Furthermore, embodiments of the present invention may utilize face detection procedures which enable image capture module 155 to further recognize which of the detected subjects are actively speaking based on facial movements or gestures performed within a given scene. This may provide information to further define the subject of interest. With reference to the embodiment depicted in FIG. 1C, mouth movement trackers 125-3, 125-2, and 125-4 may be procedures utilized by image capture module 155 which are capable of tracking the lip movements of each subject detected (e.g., detected subjects 140, 141 and 142, respectively) within a given scene. As depicted within the scene captured in FIG. 1C, lip movements performed by detected subject 141 may alert image capture module 155 that detected subject 141 may be actively speaking (e.g., providing audio 141-3). As such, image capture module 155 may continue to track the mouth movements of detected subject 141 (e.g., mouth movement tracking 125-2) via lens 125 and gather image data regarding detected subject 141 for further processing by components of system 100. It should be appreciated that embodiments of the present invention are not limited to tracking mouth movements performed by a detected subject when determining whether a detected subject is actively speaking and may consider other facial movements or gestures performed by a detected subject that are consistent with making such determinations.

With reference to the embodiment depicted in FIG. 1D, embodiments of the present invention may be operable to select a subject (or multiple subjects of interest) upon the detection of multiple detected subjects actively speaking within a given scene. For instance, lip movements performed by detected subjects 140, 141 and 142 may alert image capture module 155 that these detected subjects may be actively speaking (e.g., each providing respective audio 140-3, 141-3 and 142-3). As such, image capture module 155 may continue to track the mouth movements of these detected subjects (e.g., mouth movement tracking 125-3, 125-2, 125-4) via lens 125. As depicted within the scene captured in FIG. 1D, the user may be given the option to select a particular detected subject that the user is interested in gathering audio exclusively from (depicted as arrows pointing to detected subjects 140, 141, and 142). Given the options available, the user may select detected subject 141 (illustrated with the solid arrow line) at which time image capture module 155 may gather image data regarding detected subject 141 for further processing by components of system 100. In one embodiment, the user may select all three detected subjects (e.g., detected subjects 140, 141 and 142) for further processing by components of system 100.

Additionally, embodiments of the present invention may utilize well-known facial recognition procedures which enable image capture module 155 to focus on specific detected subjects based on recognized facial data associated with that detected subject stored within a local data structure or memory resident on system 100 (e.g., facial data stored within memory 150). As such, embodiments of the present invention may be used for security purposes (e.g., granting specified detected subjects special permissions to perform a task or gain access to a particular item). Furthermore, embodiments of the present invention may also enable the user to manually focus on a particular detected subject, irrespective of the actions being performed by the detected subject or detected subjects of interest. For instance, in one embodiment, system 100 may be configured by the user to allow the user to manually focus on a particular detected subject using touch control options (e.g., “touch-to-focus”, “touch-to-record”) which may direct image capture module 155 to focus on a particular detected subject that the user selects through the system's viewfinder.

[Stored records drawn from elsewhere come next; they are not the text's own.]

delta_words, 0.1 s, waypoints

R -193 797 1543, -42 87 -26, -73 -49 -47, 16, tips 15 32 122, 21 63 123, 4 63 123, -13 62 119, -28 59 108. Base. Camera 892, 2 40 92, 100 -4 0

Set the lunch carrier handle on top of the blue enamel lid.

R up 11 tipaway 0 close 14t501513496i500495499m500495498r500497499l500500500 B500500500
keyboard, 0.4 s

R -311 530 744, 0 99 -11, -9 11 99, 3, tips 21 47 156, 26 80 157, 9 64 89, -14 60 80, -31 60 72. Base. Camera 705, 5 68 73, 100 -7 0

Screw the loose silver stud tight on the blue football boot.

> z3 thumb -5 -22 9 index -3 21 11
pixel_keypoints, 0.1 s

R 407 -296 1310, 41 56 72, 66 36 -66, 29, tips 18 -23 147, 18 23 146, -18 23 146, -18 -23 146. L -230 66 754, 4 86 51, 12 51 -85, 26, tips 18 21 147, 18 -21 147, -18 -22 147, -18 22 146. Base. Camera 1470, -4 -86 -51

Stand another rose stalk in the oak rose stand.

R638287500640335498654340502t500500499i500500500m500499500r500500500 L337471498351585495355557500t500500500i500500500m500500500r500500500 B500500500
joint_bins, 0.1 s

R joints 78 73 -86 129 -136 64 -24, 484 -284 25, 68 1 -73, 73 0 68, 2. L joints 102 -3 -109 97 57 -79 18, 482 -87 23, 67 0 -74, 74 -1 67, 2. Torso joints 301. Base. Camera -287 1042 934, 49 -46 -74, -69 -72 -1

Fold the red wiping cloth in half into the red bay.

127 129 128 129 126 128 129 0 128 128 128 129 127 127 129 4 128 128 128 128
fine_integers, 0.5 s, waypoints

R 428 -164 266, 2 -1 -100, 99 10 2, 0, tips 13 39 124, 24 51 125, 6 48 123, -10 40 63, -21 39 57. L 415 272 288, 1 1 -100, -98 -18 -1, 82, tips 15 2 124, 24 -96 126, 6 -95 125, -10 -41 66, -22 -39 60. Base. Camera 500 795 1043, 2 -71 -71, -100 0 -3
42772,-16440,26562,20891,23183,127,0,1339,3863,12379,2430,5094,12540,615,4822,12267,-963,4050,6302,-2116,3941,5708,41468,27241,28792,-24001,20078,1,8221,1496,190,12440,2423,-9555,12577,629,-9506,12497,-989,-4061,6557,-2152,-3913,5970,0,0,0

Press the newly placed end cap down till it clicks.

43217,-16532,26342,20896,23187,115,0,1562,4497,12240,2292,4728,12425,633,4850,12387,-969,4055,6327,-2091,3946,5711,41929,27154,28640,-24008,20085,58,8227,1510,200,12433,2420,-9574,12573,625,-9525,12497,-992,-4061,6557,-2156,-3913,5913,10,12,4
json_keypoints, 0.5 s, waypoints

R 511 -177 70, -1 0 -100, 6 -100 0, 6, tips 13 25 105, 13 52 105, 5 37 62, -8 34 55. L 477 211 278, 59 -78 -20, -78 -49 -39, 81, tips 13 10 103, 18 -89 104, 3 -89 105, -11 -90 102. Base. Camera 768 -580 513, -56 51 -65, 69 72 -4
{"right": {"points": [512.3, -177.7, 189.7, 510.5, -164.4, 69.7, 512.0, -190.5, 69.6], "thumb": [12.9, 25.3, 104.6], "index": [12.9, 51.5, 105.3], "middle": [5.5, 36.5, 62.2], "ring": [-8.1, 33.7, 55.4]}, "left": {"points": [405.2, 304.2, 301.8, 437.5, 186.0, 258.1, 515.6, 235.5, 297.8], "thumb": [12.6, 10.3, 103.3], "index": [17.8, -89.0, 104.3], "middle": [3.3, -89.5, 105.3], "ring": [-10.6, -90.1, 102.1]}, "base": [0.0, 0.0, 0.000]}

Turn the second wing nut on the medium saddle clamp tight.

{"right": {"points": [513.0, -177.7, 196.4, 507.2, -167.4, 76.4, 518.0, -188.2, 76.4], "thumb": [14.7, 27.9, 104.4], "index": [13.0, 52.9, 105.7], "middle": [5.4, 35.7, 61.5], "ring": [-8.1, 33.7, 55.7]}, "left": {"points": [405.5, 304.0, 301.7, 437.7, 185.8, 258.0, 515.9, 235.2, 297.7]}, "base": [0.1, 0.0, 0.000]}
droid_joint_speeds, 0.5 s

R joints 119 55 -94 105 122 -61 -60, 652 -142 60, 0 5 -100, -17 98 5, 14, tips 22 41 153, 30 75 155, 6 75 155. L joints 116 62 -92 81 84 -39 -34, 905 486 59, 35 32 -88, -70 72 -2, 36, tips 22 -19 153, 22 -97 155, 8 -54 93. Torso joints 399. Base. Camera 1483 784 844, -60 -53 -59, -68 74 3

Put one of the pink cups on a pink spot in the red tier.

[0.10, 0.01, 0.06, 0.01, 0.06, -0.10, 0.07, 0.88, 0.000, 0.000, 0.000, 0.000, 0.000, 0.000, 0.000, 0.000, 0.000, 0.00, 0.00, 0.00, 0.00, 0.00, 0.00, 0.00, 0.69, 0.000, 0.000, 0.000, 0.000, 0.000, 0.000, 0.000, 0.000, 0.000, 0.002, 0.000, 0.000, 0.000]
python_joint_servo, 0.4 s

Furthermore, embodiments of the present invention may also be able to determine the facial angle (or “face direction”) of a detected subject of interest with respect to system 100 using pixel data acquired by components of system 100. For instance, according to one embodiment, image capture module 155 may be able to determine the direction of the detected subject's face within a 3D space based on pixel distances calculated between certain facial features detected (e.g., eyes) using the pixel data gathered via image sensor 115. Pixel distances calculated may be compared to predetermined threshold values which correlate to fixed facial angles relative to a specific location (e.g., relative to the position of system 100). These threshold values may be established based on a number of different detected subjects analyzed. Furthermore, these threshold values may be determined a priori through empirical data gathered or through calibration procedures using system 100.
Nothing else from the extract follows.